Ralf Sander hat ein finsteren Thriller mit einem beängstigenden Hauptdarsteller gesehen. "Kafka und Dostojewski, Lynch und Cronenberg, dazu noch Alfred Hitchcock - Regisseur Brad Anderson orientiert sich offensichtlich an anerkannten Experten für Verzweiflung, Düsternis und Wahnsinn, aber auch für Hochspannung. DER MASCHINIST ist Thriller und Drama, faszinierendes Rätselspiel und bedrückende Schuld-und-Sühne-Abhandlung zugleich. Anderson bringt das clevere Drehbuch von Scott Korsar in atmosphärisch dichten Bildern auf die Leinwand. Der Zuschauer ist strikt an Trevors Perspektive gebunden, nimmt an seinen Erfahrungen teil, erfährt aber nichts darüber hinaus."

11. November 2004 | Kritik • Berliner Zeitung

Thomas Abeltshauser spricht mit dem Schauspieler Christian Bale über seine Rolle in DER MASCHINIST.

11. November 2004 | Kritik • Die Welt

Sascha Westphal hat eine Geschichte um Schuld und Sühne, Verdrängung und Erlösung gesehen, in der nichts so ist, wie man zunächst meint. " Brad Anderson spielt virtuos mit den Manipulationsmöglichkeiten des Kinos. Das ist ein Segen, aber auch ein Fluch. So atmosphärisch dicht DER MASCHINIST auch erzählt ist, seine Auflösung, die einzig und allein auf der Täuschung des Zuschauers basiert, muß letztlich eine Enttäuschung sein. Daran können nicht einmal Christian Bales eindrucksvolles Spiel und sein an Selbstzerstörung grenzender Einsatz etwas ändern."

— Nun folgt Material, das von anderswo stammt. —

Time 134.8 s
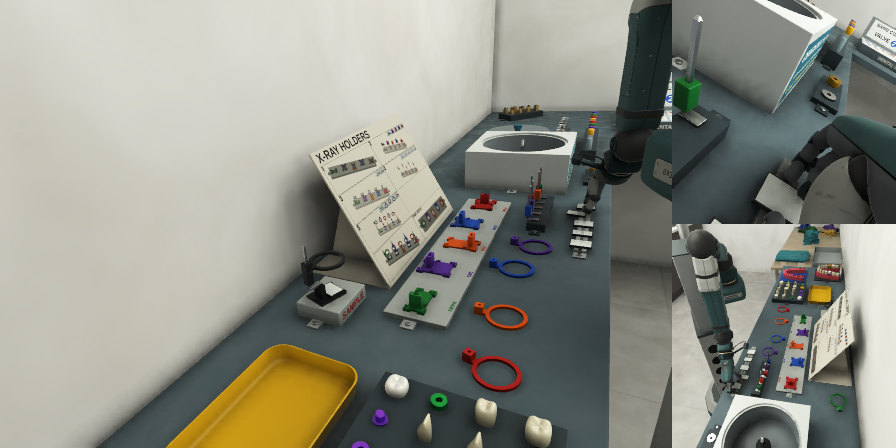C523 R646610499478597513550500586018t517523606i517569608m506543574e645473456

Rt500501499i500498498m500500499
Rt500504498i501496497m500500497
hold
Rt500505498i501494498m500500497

11. November 2004 | Kritik • Neues Deutschland

Andersons perfekter kleiner Thriller DER MASCHINIST schafft das Wunder, mehr zu sein als die Summe seiner Teile, meint Caroline M. Buck. "Der Film sieht aus wie das Werk eines durchgeknallten Werbefilmers und entwickelt einen Sog wie ein tödlicher Cocktail ... DER MASCHINIST, in spanischer Hitze entstanden, ist seinerseits so kalt und klaustrophobisch wie das Viersterne-Fach eines Kühlschranks."

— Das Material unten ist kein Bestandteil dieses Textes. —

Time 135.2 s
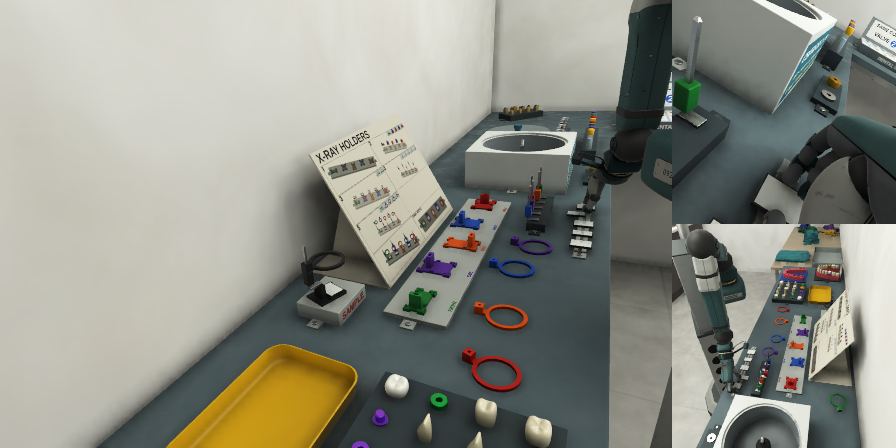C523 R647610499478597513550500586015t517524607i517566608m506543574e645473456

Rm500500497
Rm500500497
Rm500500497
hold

November 2004 | Kritik • Der Schnitt

Stefan Höltgen ist von der Charakterzeichnung begeistert, die er als äußerst empathisch und um Authentizität bemüht bezeichnet. "Seine Freundlichkeit und Warmherzigkeit, die niemals als Vorwand diskreditiert wird und mit der er alle anderen Figuren für sich gewinnt, bilden die ideale Grundlage für die finale Wendung des Films. Und diese wirkt hier - selten genug - keineswegs als Ausrede des Plots, um sich nachträglich "mysteriös" zu geben, sondern bebildert eine erzählerisch plausible psychische Katastrophe, an deren Ende der Protagonist die Wahrheit über sich selbst entdeckt."

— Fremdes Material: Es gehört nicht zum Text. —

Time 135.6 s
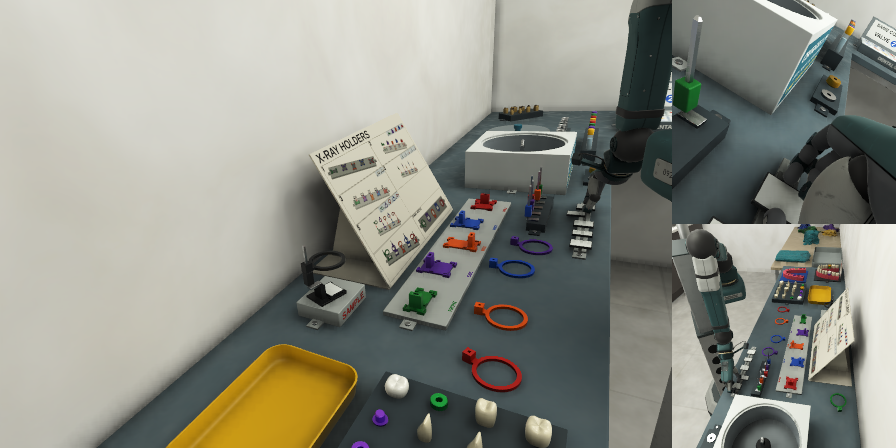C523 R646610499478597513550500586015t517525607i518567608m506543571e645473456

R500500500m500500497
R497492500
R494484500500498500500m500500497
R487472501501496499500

10. Februar 2004 | Kritik • Der Tagesspiegel

Julian Hanich hat eine "kinematographische Schnitzeljagd" miterlebt. "Auf dem Handlungspfad liegen Hinweise aus, die bei der Lösung des Rätsels behilflich sind. Man muss daher immer auf der Hut sein, wenn die Kamera Plakate und Aufschriften in den Blick rückt. ... Je weiter die Handlung ausgerollt wird, desto beklemmender und ungemütlicher entwickelt sie sich." Die Kamera tut das ihrige mit "faszinierend kalten und entsättigten Cinemascope-Bildern" dazu.